Derived Nakayama for complete modules I have encountered the following "Nakayama Lemma" recently:

Let $A$ be a ring and $I$ some finitely generated ideal. Let $\mathcal
 C_\bullet$ be a chain complex of $I$-(derived) complete $A$-modules,
  bounded above by zero. Then $\mathcal C$ is acyclic if 
  $C\otimes^{\mathbf L}_A A/I$ is acyclic.

I have tried to prove it first in the case where $C$ consists of classically $I$-complete $A$-modules, but I encountered some problems. Here is what I tried so far:
Suppose, $\mathcal C$ is not acyclic and let $n$ be the greatest integer such that $H_n(C)\neq 0$. We can apply the usual Nakayama Lemma (for separated modules, Theorem 8.4 in Matsumuras Commutative Ring THeory) to the $I$-adic completion $H_n(\mathcal C)^\wedge$ to see that $H_n(\mathcal C)^\wedge \otimes_A A/I\neq 0$. Now I somehow want to use that $H_n(\mathcal C\otimes_A^{\mathbf L} A/I)=H_n(\mathcal C) \otimes_A A/I$ by our choice of $n$ but I have a mental blockage when it comes to relating it to $H_n(\mathcal C)^\wedge \otimes_A A/I$. How do I proceed? How would I proceed in the derived case? Are there any good references to read up on derived completions?
 A: Let $A$ be a commutative ring and $I\subset A$ be a finitely generated ideal.  The basic facts are:


*

*For any complex of derived $I$-complete $A$-modules $C^\bullet$, the cohomology modules $H^*(C^\bullet)$ are derived $I$-complete.

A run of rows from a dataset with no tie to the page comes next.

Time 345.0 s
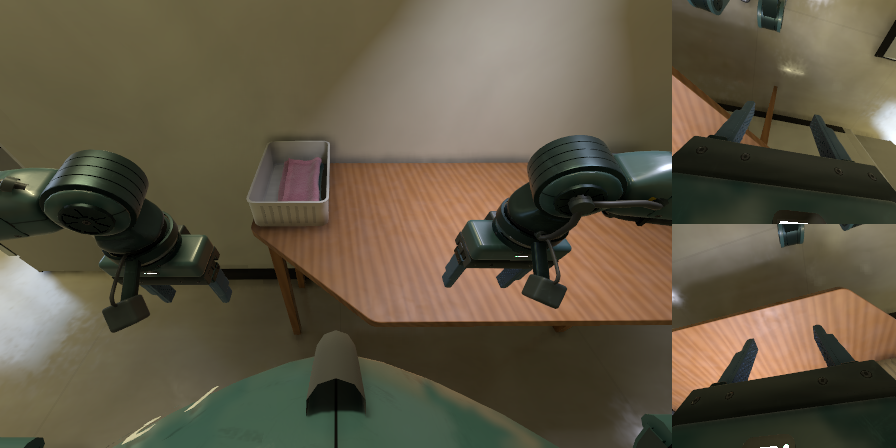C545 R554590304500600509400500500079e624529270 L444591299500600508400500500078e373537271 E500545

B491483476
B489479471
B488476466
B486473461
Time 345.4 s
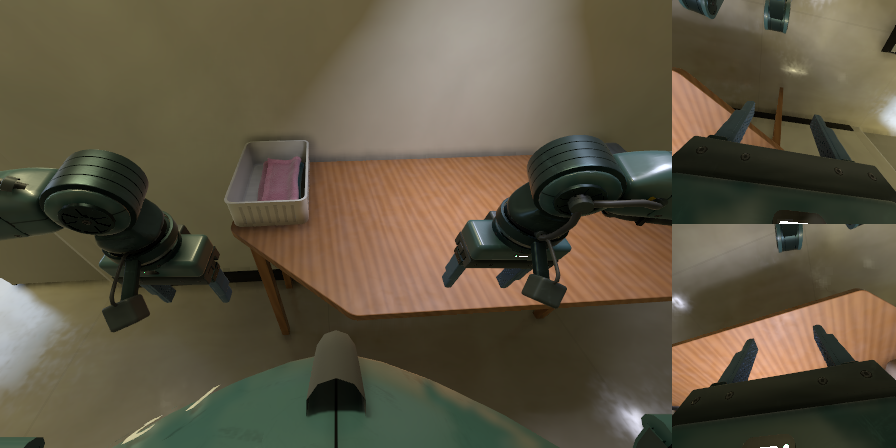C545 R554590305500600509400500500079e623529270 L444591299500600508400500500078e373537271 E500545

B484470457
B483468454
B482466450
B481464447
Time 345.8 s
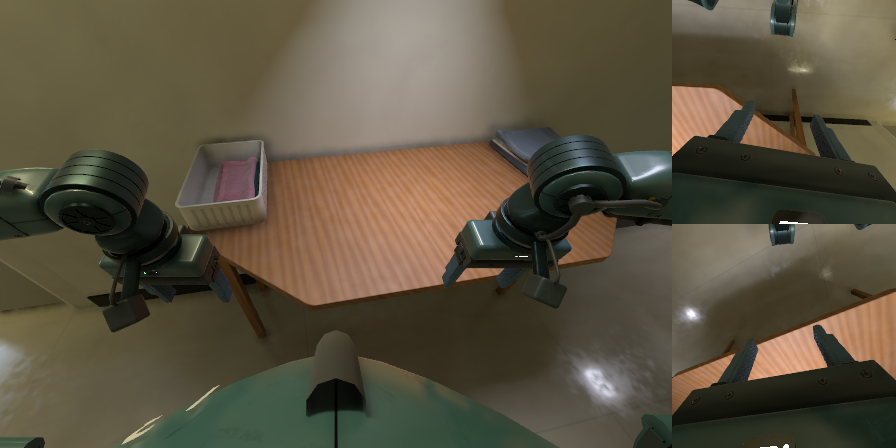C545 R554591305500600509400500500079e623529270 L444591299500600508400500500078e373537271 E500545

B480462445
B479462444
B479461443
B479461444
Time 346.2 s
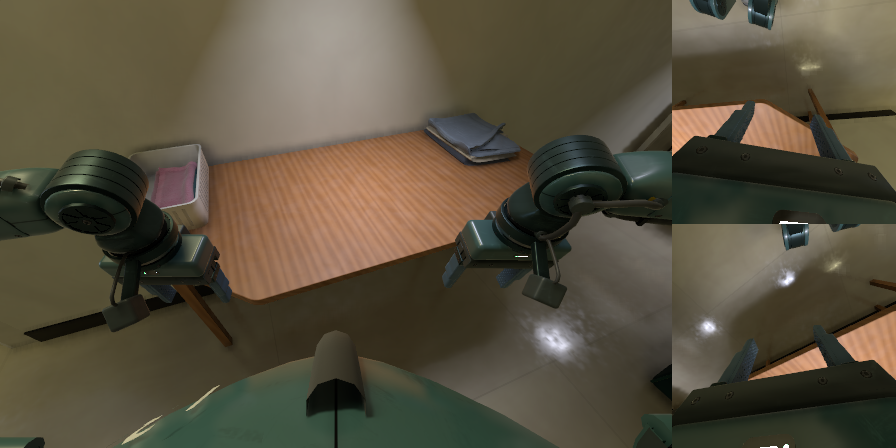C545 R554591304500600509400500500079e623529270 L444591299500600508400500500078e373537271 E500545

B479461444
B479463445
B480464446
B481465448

*For any nonzero derived $I$-complete $A$-module $B$, the $A/I$-module $B/IB$ is nonzero.
Your desired assertion follows from 1. and 2. (apply assertion 2. to the highest cohomology module $B$ of your complex $C^\bullet$, taking into account that $B$ is derived complete by assertion 1.)
Concerning the proof of 2., you can proceed by induction in the number of generators $s_1,\dotsc,s_m$ of the ideal $I$: prove that $B\ne0$ implies $B/s_1B\ne0$ implies $B/(s_1B+s_2B)\ne0$ etc.  Here it helps to observe that:


*If $B$ is derived $I$-complete and $J\subset I$, then $B$ is derived $J$-complete.

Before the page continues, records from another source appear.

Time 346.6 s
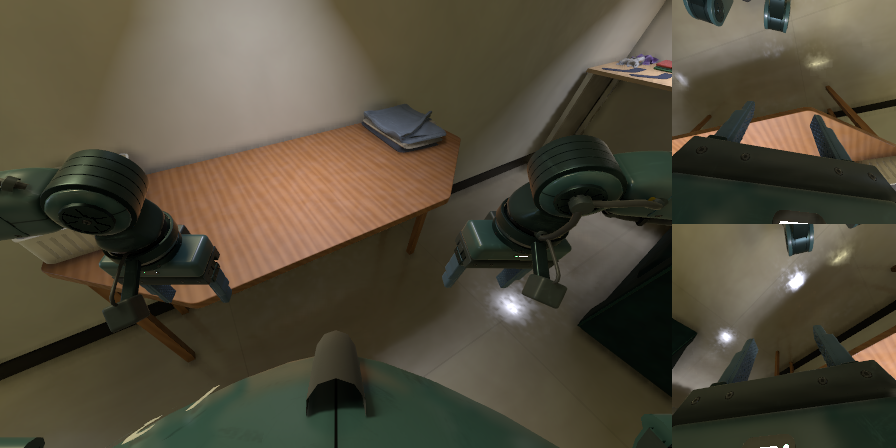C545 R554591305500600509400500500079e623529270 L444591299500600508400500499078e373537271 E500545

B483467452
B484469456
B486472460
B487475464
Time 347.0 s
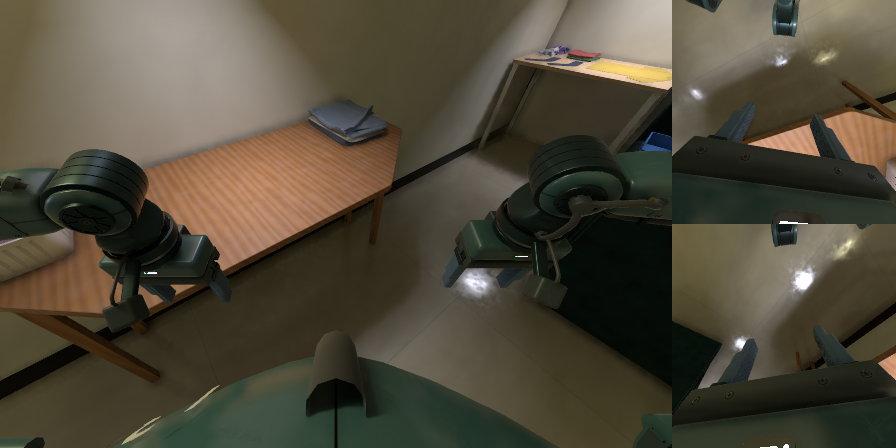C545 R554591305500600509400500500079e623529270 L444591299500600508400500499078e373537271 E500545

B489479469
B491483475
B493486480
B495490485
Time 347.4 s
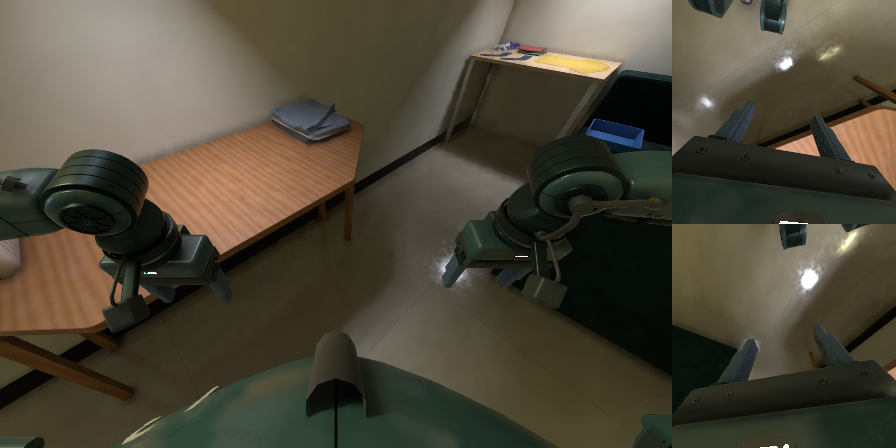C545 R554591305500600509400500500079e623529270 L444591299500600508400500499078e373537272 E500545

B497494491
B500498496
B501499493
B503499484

*The kernel and cokernel of any morphism of derived $I$-complete modules is derived $I$-complete.  (This is just a restatement of 1.)
The observations 3. and 4. reduce your question to proving that $B/sB\ne0$ whenever $B\ne0$ is a derived $(s)$-complete $A$-module, for the principal ideal $(s)$ generated by a single element $s\in A$.  
At this point you recall that $B$ being derived $(s)$-complete means that $Hom_A(A[s^{-1}],B)=0=Ext^1_A(A[s^{-1}],B)$.  It remains to check that the equation $B=sB$ implies surjectivity of the natural map $Hom_A(A[s^{-1}],B)\to B$, which is a straightforward exercise.  So $Hom_A(A[s^{-1}],B)=0$ together with $sB=B$ imply $B=0$.
References:


*

*Bhatt's short paper https://doi.org/10.1016/j.jpaa.2018.08.008 .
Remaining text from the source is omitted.